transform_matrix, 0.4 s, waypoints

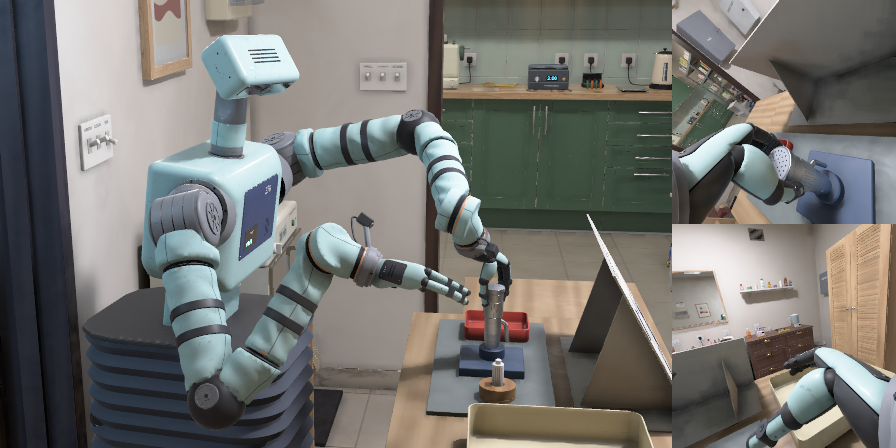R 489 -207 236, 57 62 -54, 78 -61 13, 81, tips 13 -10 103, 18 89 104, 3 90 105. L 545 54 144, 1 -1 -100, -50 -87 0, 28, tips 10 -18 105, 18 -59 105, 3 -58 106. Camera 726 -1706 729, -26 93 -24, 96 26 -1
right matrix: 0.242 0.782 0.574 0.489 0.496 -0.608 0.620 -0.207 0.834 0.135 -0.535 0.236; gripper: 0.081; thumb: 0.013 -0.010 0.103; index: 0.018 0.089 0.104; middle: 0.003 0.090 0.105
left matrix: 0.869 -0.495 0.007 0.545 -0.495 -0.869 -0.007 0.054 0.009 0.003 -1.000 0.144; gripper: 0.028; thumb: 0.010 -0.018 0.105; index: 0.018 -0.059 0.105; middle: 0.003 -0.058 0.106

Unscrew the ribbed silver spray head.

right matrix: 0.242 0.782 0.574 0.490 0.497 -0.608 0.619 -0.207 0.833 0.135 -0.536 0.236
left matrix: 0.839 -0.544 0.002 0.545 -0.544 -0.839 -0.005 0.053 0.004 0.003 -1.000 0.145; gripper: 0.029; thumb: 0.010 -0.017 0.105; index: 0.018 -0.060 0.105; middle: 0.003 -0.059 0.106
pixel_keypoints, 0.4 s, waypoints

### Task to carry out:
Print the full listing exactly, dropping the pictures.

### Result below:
transform_matrix, 0.4 s, waypoints

R 489 -207 236, 57 62 -54, 78 -61 13, 81, tips 13 -10 103, 18 89 104, 3 90 105. L 545 54 144, 1 -1 -100, -50 -87 0, 28, tips 10 -18 105, 18 -59 105, 3 -58 106. Camera 726 -1706 729, -26 93 -24, 96 26 -1
right matrix: 0.242 0.782 0.574 0.489 0.496 -0.608 0.620 -0.207 0.834 0.135 -0.535 0.236; gripper: 0.081; thumb: 0.013 -0.010 0.103; index: 0.018 0.089 0.104; middle: 0.003 0.090 0.105
left matrix: 0.869 -0.495 0.007 0.545 -0.495 -0.869 -0.007 0.054 0.009 0.003 -1.000 0.144; gripper: 0.028; thumb: 0.010 -0.018 0.105; index: 0.018 -0.059 0.105; middle: 0.003 -0.058 0.106

Unscrew the ribbed silver spray head.

right matrix: 0.242 0.782 0.574 0.490 0.497 -0.608 0.619 -0.207 0.833 0.135 -0.536 0.236
left matrix: 0.839 -0.544 0.002 0.545 -0.544 -0.839 -0.005 0.053 0.004 0.003 -1.000 0.145; gripper: 0.029; thumb: 0.010 -0.017 0.105; index: 0.018 -0.060 0.105; middle: 0.003 -0.059 0.106
pixel_keypoints, 0.4 s, waypoints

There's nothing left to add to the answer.